In “Develop” phase, Google Cloud provides the following tools:
- Cloud Code helps you to focus on writing code/application rather than spending your time on working configuration files when developing Kubernetes applications.
- Center of Internet Security (CIS) Benchmark provides development teams and organizations with a guide for creating secure-by-default workloads. Google Cloud offers these best practice security recommendations: CIS Benchmarks.
Other important considerations:
- Use Google Cloud’s Container-Optimized OS, COS.
- Keep your images up to date.
- Only install applications that are needed by the container.

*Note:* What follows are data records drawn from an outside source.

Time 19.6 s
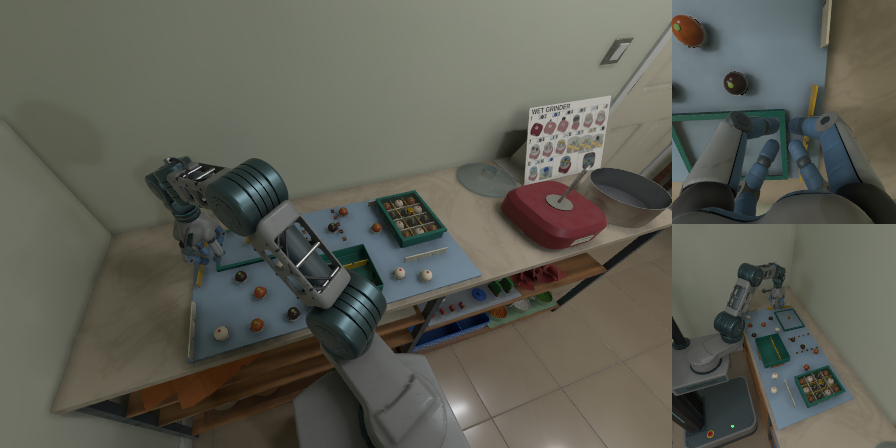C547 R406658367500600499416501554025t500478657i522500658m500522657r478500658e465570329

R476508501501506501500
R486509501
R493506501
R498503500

- Use any linting tools to validate your K8s manifest files.
Distribute
Figure 3 – Distribute – Cloud Native Security Whitepaper
The next step is to use those manifests or artifacts that were prepared in the previous step. You need to build that manifest or artifact, send it to the registry. Then, execute for different kinds of tests, scan the images, and sign it and apply the policy to these newly created resources.

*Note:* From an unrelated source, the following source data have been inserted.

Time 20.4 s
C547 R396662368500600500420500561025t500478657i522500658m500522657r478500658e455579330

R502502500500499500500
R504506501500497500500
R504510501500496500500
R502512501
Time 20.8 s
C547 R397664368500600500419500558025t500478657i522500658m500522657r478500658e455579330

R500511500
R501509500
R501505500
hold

In “Develop” phase, Google Cloud provides the following tools:
- Cloud Build allows you to focus on writing code rather than configuring files while developing the Kubernetes application.
- Google Artifact Registry and Google Container Registry can be used to securely store build artifacts and dependencies. These will be automatically scanned using a deep scanning feature, to identify any new vulnerabilities. You can create triggers to detect any upstream changes to your packages, and force them to be rebuilt and scanned creating new attestations that can be used for further policy enforcement.
Deploy
Figure 4 – Deploy – Cloud Native Security Whitepaper
This is where the checks are performed prior to shipping the application to the targeted runtime environments. The checks should satisfy all the policies and compliances that are in place.

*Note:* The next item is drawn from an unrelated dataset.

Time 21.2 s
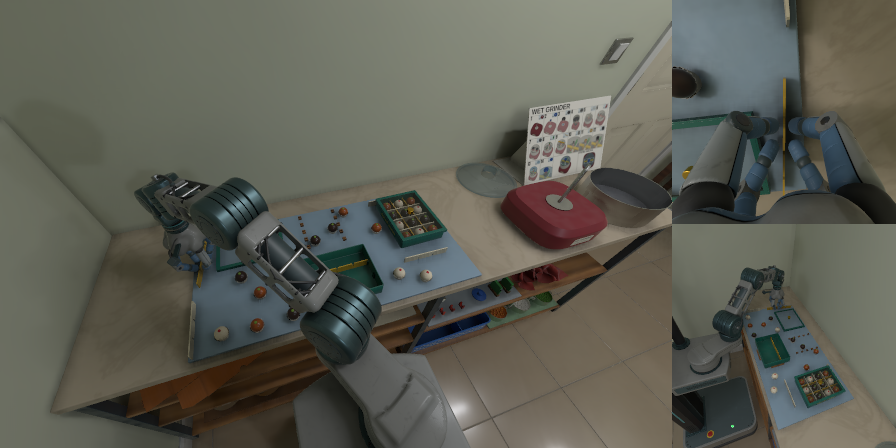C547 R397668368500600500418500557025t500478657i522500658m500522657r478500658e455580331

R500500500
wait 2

Google Cloud provides the Binary Authorization tool. This is where it ties together the registry and the policy. You can define deployment policies based on container image metadata. This policy can be based on the scan results in the previous step, or any in-place QA process that you have.
Runtime
Figure 5 – Runtime – Cloud Native Security Whitepaper
This phase, as depicted in Figure 1, consists of compute, access, and storage.
Compute is the important foundation in GKE infrastructure that lets you create and run your application on Google Cloud’s global infrastructure. But before you can do that, you need to make sure they are secured.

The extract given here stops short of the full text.